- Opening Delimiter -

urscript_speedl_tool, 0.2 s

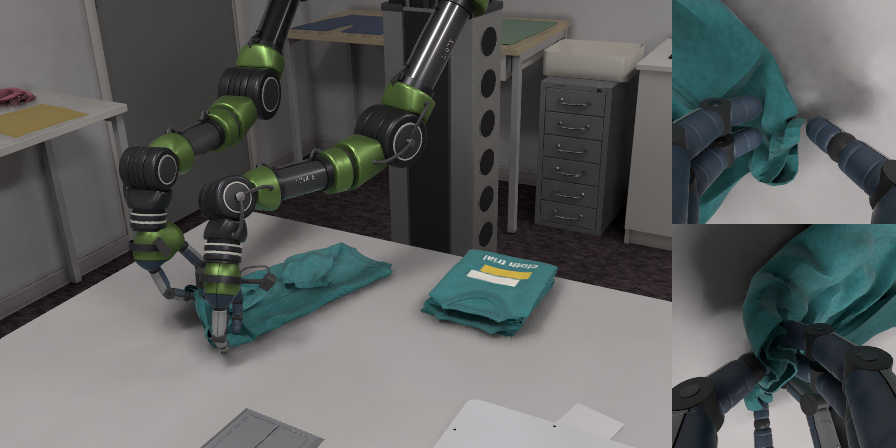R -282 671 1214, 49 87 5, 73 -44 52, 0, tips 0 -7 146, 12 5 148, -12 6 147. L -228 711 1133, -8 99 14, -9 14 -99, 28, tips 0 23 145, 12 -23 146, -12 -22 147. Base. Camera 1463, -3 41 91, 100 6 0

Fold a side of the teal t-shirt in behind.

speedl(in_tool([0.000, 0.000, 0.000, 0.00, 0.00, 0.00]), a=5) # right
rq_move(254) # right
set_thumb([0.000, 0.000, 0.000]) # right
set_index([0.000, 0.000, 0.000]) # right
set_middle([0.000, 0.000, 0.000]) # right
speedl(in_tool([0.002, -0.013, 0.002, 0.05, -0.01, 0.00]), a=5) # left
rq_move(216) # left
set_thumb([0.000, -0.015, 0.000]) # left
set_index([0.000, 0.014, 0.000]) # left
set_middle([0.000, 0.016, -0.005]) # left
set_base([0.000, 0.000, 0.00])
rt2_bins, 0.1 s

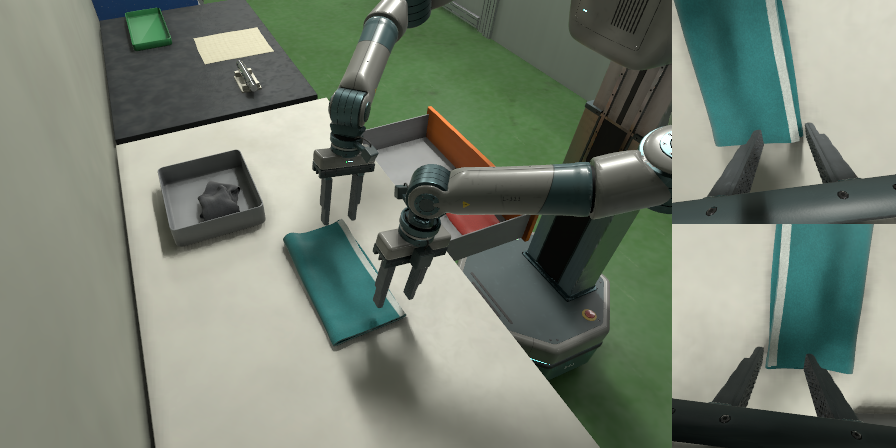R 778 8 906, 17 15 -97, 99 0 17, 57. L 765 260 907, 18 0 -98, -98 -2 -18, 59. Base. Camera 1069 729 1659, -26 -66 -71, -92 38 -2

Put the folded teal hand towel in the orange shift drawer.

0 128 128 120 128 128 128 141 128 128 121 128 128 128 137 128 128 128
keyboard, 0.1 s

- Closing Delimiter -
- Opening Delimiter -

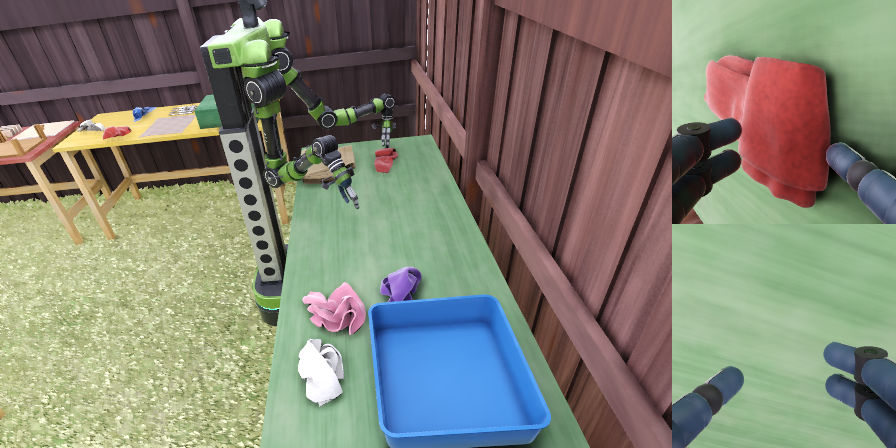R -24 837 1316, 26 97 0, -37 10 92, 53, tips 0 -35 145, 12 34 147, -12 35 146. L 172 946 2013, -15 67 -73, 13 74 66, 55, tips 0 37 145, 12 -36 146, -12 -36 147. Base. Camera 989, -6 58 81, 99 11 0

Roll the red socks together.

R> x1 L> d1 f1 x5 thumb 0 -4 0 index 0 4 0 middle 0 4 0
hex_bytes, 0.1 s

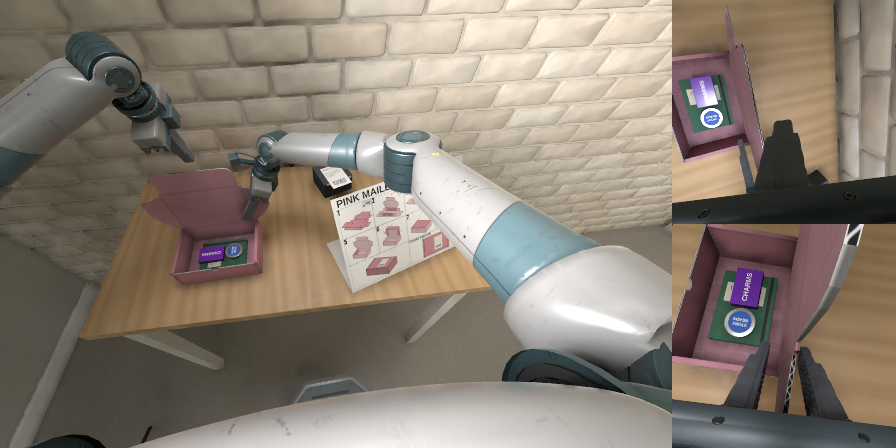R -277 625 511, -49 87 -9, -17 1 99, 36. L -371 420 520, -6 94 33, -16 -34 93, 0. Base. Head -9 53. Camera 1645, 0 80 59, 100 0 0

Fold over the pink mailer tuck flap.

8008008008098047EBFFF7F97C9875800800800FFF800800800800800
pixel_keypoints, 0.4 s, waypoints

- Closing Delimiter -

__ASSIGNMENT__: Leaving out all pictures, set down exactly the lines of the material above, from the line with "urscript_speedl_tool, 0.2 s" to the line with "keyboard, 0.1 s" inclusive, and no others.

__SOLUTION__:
urscript_speedl_tool, 0.2 s

R -282 671 1214, 49 87 5, 73 -44 52, 0, tips 0 -7 146, 12 5 148, -12 6 147. L -228 711 1133, -8 99 14, -9 14 -99, 28, tips 0 23 145, 12 -23 146, -12 -22 147. Base. Camera 1463, -3 41 91, 100 6 0

Fold a side of the teal t-shirt in behind.

speedl(in_tool([0.000, 0.000, 0.000, 0.00, 0.00, 0.00]), a=5) # right
rq_move(254) # right
set_thumb([0.000, 0.000, 0.000]) # right
set_index([0.000, 0.000, 0.000]) # right
set_middle([0.000, 0.000, 0.000]) # right
speedl(in_tool([0.002, -0.013, 0.002, 0.05, -0.01, 0.00]), a=5) # left
rq_move(216) # left
set_thumb([0.000, -0.015, 0.000]) # left
set_index([0.000, 0.014, 0.000]) # left
set_middle([0.000, 0.016, -0.005]) # left
set_base([0.000, 0.000, 0.00])
rt2_bins, 0.1 s

R 778 8 906, 17 15 -97, 99 0 17, 57. L 765 260 907, 18 0 -98, -98 -2 -18, 59. Base. Camera 1069 729 1659, -26 -66 -71, -92 38 -2

Put the folded teal hand towel in the orange shift drawer.

0 128 128 120 128 128 128 141 128 128 121 128 128 128 137 128 128 128
keyboard, 0.1 s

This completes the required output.